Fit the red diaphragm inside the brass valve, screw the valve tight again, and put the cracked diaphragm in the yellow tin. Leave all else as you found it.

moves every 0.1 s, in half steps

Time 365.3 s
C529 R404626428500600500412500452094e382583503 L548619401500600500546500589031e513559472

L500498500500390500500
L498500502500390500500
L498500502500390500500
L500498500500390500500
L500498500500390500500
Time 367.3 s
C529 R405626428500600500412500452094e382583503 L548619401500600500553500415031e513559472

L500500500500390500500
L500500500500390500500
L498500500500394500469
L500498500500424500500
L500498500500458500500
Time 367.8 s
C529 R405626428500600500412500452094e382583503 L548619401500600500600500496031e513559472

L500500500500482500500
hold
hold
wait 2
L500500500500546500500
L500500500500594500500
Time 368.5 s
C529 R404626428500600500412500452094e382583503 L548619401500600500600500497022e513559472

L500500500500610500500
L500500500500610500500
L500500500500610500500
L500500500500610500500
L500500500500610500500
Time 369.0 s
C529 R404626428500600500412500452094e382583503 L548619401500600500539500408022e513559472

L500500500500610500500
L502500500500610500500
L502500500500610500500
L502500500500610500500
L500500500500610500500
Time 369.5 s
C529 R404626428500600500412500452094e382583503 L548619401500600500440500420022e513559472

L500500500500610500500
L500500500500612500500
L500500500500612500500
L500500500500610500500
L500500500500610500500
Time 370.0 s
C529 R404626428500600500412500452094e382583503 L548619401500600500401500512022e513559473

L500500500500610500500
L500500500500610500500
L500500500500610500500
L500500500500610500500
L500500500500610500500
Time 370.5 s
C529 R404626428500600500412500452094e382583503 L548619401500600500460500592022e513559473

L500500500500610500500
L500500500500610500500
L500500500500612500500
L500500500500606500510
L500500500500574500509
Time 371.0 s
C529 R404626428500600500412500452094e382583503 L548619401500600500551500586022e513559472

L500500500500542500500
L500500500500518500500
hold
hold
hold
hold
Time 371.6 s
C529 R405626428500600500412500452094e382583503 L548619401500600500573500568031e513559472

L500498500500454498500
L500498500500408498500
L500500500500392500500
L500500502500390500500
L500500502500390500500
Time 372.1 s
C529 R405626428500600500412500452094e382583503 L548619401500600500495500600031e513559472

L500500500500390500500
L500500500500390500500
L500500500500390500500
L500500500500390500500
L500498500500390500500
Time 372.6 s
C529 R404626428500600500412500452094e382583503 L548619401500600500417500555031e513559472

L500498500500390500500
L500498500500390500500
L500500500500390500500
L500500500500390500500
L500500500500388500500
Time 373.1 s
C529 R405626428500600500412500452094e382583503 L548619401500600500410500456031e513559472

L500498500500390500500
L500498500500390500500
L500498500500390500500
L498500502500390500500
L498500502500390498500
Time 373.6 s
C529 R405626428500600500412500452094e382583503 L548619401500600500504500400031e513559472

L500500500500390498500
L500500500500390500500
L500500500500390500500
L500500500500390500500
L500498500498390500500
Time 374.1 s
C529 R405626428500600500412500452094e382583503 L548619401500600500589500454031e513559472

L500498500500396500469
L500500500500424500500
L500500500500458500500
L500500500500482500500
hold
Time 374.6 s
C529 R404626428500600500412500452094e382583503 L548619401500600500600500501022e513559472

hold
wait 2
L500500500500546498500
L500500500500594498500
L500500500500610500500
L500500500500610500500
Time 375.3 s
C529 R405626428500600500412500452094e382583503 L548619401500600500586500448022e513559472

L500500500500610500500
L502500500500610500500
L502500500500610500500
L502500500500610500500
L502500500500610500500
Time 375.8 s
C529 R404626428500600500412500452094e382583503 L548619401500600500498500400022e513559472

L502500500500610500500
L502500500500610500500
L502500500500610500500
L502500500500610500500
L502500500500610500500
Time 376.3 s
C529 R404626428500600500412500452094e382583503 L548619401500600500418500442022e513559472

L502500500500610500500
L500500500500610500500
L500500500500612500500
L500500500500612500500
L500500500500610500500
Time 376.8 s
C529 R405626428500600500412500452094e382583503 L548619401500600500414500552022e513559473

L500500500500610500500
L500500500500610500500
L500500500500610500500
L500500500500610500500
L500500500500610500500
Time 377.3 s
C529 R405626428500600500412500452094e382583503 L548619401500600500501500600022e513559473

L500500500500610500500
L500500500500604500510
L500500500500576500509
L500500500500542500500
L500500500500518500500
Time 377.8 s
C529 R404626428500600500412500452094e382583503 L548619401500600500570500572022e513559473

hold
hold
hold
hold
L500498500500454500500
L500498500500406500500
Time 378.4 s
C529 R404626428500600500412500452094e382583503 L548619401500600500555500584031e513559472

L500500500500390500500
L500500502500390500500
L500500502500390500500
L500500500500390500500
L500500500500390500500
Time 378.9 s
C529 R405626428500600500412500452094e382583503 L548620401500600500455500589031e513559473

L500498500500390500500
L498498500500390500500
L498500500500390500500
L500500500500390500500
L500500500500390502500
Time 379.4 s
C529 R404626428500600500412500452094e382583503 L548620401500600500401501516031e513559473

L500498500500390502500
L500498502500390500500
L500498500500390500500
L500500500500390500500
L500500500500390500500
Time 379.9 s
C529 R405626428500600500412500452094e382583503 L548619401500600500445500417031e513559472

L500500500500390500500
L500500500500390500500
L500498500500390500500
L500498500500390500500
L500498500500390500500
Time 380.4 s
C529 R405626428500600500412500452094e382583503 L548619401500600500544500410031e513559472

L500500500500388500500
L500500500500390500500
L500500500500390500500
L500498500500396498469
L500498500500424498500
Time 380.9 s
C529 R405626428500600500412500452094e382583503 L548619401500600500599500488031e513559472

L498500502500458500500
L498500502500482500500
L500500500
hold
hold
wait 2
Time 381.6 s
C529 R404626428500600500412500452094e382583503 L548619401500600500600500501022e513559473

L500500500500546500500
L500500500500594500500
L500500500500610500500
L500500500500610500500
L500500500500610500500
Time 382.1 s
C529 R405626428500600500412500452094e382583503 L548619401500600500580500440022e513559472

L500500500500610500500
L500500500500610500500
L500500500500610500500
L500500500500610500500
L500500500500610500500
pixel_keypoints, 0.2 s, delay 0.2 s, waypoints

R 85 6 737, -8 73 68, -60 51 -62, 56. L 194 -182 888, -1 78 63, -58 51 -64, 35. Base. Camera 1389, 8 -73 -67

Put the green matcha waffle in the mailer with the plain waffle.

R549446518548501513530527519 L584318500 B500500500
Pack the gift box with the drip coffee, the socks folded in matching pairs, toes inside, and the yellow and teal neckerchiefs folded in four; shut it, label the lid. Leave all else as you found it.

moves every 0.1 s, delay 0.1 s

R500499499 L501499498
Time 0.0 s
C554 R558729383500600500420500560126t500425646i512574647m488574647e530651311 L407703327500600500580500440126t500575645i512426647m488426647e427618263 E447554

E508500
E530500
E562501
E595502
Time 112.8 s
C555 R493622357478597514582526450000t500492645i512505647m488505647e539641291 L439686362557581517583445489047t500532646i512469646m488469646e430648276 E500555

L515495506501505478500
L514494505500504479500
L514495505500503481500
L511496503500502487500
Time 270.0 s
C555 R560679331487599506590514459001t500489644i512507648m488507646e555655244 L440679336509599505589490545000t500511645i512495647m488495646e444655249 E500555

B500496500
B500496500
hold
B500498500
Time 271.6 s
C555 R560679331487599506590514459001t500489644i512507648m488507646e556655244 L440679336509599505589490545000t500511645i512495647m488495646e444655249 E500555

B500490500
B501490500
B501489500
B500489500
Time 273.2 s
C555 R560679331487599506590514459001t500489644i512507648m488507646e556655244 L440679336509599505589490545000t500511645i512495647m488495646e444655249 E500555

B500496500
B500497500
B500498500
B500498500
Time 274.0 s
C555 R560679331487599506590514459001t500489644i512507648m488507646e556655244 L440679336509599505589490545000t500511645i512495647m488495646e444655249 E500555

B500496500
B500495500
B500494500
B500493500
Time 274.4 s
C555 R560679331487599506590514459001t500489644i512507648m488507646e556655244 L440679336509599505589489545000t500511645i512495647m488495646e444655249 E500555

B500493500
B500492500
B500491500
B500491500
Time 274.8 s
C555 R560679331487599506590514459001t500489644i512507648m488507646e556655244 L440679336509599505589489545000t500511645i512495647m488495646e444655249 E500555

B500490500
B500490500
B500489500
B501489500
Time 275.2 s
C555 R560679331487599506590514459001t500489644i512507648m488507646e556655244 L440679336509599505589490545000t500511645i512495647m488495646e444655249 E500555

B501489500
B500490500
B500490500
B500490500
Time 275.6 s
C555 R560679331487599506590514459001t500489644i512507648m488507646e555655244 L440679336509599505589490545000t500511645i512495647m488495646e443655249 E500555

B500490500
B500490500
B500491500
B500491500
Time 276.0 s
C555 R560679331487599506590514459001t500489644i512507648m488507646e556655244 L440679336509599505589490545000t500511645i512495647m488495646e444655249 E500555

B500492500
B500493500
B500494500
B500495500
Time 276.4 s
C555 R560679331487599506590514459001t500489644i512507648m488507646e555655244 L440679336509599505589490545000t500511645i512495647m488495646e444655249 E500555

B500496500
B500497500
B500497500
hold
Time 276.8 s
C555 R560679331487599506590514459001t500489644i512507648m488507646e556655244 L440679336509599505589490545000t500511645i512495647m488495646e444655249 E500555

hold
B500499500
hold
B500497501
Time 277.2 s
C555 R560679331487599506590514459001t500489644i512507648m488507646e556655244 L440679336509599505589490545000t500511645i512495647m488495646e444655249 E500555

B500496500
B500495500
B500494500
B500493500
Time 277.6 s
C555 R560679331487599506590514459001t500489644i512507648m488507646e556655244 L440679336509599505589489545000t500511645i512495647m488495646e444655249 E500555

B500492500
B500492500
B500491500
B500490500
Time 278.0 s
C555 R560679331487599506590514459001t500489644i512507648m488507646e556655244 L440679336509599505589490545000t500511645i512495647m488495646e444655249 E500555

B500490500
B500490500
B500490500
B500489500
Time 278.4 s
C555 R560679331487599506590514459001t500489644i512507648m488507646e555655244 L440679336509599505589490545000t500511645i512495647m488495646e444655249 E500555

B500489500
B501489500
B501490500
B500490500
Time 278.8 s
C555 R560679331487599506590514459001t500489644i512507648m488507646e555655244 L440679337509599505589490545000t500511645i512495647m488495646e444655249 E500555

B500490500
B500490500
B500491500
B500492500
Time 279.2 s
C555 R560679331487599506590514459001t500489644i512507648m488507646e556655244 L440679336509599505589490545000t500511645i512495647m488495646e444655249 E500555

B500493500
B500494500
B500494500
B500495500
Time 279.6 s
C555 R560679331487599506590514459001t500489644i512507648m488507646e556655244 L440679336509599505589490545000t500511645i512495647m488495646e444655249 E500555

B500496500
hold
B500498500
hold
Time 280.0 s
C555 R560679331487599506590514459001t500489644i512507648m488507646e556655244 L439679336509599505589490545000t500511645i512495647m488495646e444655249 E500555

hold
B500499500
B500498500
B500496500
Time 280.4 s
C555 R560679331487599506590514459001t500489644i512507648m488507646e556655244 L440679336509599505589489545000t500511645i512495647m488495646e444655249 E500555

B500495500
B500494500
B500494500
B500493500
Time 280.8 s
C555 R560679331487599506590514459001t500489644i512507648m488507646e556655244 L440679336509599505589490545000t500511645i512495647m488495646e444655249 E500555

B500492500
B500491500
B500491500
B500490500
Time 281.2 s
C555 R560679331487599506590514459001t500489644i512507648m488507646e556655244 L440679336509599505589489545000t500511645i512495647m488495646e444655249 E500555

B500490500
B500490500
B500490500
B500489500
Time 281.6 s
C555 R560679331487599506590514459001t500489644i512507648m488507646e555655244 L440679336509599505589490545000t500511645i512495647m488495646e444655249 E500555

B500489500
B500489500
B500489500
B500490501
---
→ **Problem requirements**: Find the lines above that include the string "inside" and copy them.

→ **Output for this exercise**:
Fit the red diaphragm inside the brass valve, screw the valve tight again, and put the cracked diaphragm in the yellow tin. Leave all else as you found it.
Pack the gift box with the drip coffee, the socks folded in matching pairs, toes inside, and the yellow and teal neckerchiefs folded in four; shut it, label the lid. Leave all else as you found it.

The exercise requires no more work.